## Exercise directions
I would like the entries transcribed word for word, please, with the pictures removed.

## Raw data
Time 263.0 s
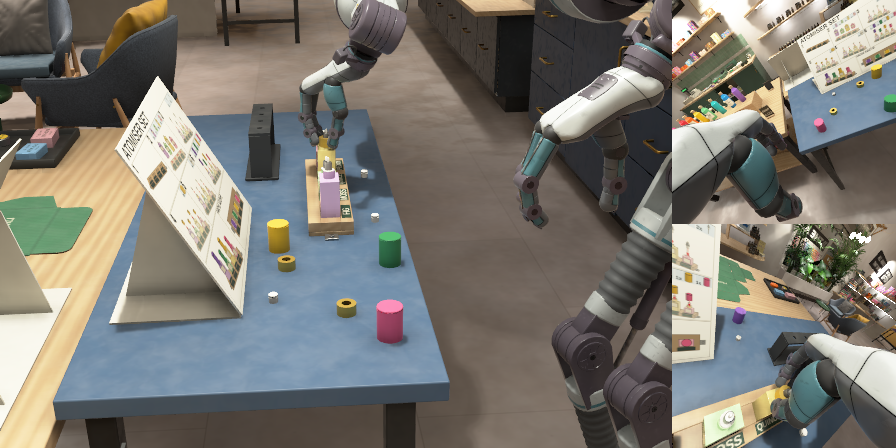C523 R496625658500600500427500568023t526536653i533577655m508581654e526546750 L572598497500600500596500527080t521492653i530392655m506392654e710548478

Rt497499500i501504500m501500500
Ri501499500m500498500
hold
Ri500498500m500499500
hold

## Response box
Time 263.0 s
C523 R496625658500600500427500568023t526536653i533577655m508581654e526546750 L572598497500600500596500527080t521492653i530392655m506392654e710548478

Rt497499500i501504500m501500500
Ri501499500m500498500
hold
Ri500498500m500499500
hold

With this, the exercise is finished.